= Conns Creek Branch =

Railway in New Zealand's South Island

The Conns Creek Branch was a 2.7 kilometre (1.7 mile) branch line railway in the West Coast region of New Zealand's South Island. It diverged from the Seddonville Branch at Waimangaroa and followed the southern bank of the Waimangaroa River to the line's terminus at Conns Creek at the foot of the Denniston Incline. The line operated from 24 October 1879 until 16 August 1967 and existed for the sole purpose of conveying coal from mines to the port of Westport.

== Construction ==

Construction of the Seddonville Branch railway from Westport to Seddonville had begun in 1874. In September 1875 the Wellington Coal Mining Company called for tenders for a private line from a junction with the Seddonville branch at Waimangaroa to a site 1.6 kilometres (1 mile) up the Waimangaroa River adjacent to the company's mine. The Seddonville Branch was completed as far as Waimangaroa on 5 August 1876 and the first portion of the Conns Creek Branch - as far as the Wellington Mine - opened in 1877. A bridge across the river connected the then terminus of the branch on the south bank with the Wellington Mine on the north bank.

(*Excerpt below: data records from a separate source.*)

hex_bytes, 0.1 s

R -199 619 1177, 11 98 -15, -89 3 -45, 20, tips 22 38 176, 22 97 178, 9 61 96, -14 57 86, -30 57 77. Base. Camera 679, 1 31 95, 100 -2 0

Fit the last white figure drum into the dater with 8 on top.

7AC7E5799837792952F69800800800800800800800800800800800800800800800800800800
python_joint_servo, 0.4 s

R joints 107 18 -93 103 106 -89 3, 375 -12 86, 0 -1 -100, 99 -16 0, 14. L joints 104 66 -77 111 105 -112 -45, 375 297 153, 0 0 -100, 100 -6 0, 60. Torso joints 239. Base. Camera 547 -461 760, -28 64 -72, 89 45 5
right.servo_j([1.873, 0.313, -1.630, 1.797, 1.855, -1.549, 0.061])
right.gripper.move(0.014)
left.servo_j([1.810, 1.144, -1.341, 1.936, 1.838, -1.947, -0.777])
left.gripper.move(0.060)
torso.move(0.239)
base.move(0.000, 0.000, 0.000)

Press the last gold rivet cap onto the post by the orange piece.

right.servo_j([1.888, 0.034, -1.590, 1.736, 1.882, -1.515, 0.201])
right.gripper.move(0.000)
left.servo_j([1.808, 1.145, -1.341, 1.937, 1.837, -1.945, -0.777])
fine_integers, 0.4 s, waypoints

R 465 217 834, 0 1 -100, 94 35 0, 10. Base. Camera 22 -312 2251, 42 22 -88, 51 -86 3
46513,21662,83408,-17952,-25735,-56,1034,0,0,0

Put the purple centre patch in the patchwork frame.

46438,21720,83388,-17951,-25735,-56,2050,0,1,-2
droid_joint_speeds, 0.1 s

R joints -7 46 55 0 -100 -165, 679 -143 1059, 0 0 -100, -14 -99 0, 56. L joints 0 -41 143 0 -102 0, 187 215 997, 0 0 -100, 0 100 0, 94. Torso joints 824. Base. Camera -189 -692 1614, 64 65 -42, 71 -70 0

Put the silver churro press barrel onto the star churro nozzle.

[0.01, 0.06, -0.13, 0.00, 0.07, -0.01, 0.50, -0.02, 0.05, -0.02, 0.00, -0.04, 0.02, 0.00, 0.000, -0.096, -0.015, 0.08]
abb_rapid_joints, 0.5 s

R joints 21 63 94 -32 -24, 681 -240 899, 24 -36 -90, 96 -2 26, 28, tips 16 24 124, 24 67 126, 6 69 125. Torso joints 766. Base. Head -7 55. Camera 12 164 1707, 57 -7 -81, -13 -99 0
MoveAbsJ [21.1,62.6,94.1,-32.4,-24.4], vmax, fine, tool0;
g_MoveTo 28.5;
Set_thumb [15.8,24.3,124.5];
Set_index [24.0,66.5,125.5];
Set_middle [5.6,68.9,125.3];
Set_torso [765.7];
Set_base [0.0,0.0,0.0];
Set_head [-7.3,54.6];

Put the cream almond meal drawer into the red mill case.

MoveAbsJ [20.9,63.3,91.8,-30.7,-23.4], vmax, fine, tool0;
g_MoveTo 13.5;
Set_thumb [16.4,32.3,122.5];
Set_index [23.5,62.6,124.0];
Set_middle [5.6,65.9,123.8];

In 1877, good quality coal was found high on the Mount Rochfort Plateau and the Westport Colliery Company was formed to exploit it. Tenders to extend the Wellington Coal Mining Company's railway by 1.1 kilometres (0.7 miles), and build the Denniston Incline, closed on 30 April 1878. The extension to the new terminus at Conns Creek at the foot of the Denniston Incline was ready for running in February 1879, and in April 1880 the Denniston Incline began operation.

== Ownership ==
Ownership of different parts of this short branch line changed many times.

The lower 1.6 kilometre (1 mile) section from Waimangaroa was owned by the Wellington Coal Mining Company from the line's opening in 1877 until 1880, when the company folded. The line was then bought by the Koranui Coal Mining Company, which was building the Koranui Incline from the north bank of the Waimangaroa River, adjacent to the Wellington Mine, up Simms Spur to access its mine on Mt Frederick. This lower part of the line was bought by the Union Steam Ship Company of New Zealand on 1 August 1885, and then by the Westport Coal Company (which operated the nearby Denniston Incline) in February 1887. Prior to 1887, the Westport Coal Company had to pay high fees to carry coal over this part of the line, first to the Wellington Coal Mining Company and Koranui Coal Mining Company, then to the Union Steam Ship Company; ownership released the company from this difficulty.

The upper 1.1 kilometre (0.7 mile) section to Conns Creek was owned by the Westport Colliery Company (which was reformed into the Westport Coal Company in 1881) from its opening in 1879 until 1948.

In 1948, the whole 2.7 kilometre (1.7 mile) Conns Creek Branch was taken over by the New Zealand State Mines Department, and on 25 September 1958 ownership passed to New Zealand Railways.

== Operation ==

The Conns Creek Branch was operated throughout its life by the New Zealand Railways Department (NZR), which also supplied all locomotives and rolling stock. It was a steep line, with a ruling grade of 1 in 37.

Motive power on the branch was always provided by steam locomotives. Traffic other than coal being conveyed to the harbour in Westport was insignificant. At the start of the 20th century, four trains operated each way daily; these were initially mixed trains as provisions were made to convey passengers (a passenger carriage attached to each train). These were removed in 1931 and the line became goods only.

For most of its life, essentially all traffic on the Conns Creek Branch was to or from the Denniston Incline. The Wellington Coal Mining Company's mine was unsuccessful and closed in 1880. From October 1882 until the beginning of 1887, coal from the Koranui Coal Mining Company's mine on Mount Frederick was brought – via the Koranui Incline and a bridge over the river – to sidings 1.2 kilometres (0.75 miles) up the branch. The Koranui mine and incline closed in 1887.

Traffic was in significant decline by the time the railway passed into NZR ownership, and trains no longer ran through to Westport; a shunting locomotive based in Waimangaroa shuttled wagons up and down the branch, and Seddonville Branch trains took the wagons between Waimangaroa and Westport. The Denniston Incline closed on 16 August 1967, and much of the Conns Creek Branch subsequently closed in November 1967. A one kilometre long portion to a location known as East Backshunt (essentially a long siding from the Waimangaroa yard) was retained to receive coal carried by truck from the Denniston plateau. This operated for only a short time before being closed and the track lifted.

== The branch today ==

Although remnants of closed railways deteriorate and disappear over time due to natural and human activity, some remains of the Conns Creek Branch still exist. Some of the old formation is still visible and a road to the foot of the Denniston Incline follows it for 1.3 kilometres (0.8 miles). At the Conns Creek terminus are a couple of 'Q' class coal wagons (hopper wagons of the type used on the incline), a crane, stone retaining walls, and other relics. From this point, the remains of the incline extend up to Denniston.